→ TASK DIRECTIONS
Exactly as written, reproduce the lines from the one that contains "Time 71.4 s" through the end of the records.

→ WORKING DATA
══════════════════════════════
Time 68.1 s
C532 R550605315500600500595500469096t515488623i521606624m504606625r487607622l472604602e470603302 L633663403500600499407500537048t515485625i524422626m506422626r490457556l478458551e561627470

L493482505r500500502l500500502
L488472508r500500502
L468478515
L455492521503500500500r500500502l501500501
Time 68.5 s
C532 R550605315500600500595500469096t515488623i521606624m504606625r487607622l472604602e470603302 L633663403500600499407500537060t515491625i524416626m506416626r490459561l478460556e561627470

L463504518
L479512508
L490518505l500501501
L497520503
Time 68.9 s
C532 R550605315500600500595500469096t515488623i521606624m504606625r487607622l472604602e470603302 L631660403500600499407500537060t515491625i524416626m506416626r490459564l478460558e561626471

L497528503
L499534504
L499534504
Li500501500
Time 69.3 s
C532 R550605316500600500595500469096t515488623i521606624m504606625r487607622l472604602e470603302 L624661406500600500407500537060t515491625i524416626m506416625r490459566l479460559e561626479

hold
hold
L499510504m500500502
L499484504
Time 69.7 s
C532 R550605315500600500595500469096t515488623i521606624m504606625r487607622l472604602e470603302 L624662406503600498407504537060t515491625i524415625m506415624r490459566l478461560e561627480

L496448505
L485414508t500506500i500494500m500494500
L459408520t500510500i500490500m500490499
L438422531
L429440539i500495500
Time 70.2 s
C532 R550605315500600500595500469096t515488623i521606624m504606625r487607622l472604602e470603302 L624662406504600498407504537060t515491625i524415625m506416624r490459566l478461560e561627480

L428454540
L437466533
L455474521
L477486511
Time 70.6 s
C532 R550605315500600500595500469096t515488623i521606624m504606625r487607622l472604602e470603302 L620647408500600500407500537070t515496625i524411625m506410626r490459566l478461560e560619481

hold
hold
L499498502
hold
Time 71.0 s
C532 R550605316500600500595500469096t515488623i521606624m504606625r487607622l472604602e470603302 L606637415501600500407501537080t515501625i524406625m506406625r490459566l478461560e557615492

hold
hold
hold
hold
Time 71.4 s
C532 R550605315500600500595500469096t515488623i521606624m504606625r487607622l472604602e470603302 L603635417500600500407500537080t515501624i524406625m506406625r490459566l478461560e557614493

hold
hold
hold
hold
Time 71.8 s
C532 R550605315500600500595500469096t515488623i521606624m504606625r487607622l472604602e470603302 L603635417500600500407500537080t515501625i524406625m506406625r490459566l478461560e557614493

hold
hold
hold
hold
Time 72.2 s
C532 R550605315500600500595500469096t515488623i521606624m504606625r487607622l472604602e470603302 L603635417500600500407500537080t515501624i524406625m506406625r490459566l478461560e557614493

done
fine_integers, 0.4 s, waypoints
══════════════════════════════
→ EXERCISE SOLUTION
Time 71.4 s
C532 R550605315500600500595500469096t515488623i521606624m504606625r487607622l472604602e470603302 L603635417500600500407500537080t515501624i524406625m506406625r490459566l478461560e557614493

hold
hold
hold
hold
Time 71.8 s
C532 R550605315500600500595500469096t515488623i521606624m504606625r487607622l472604602e470603302 L603635417500600500407500537080t515501625i524406625m506406625r490459566l478461560e557614493

hold
hold
hold
hold
Time 72.2 s
C532 R550605315500600500595500469096t515488623i521606624m504606625r487607622l472604602e470603302 L603635417500600500407500537080t515501624i524406625m506406625r490459566l478461560e557614493

done
fine_integers, 0.4 s, waypoints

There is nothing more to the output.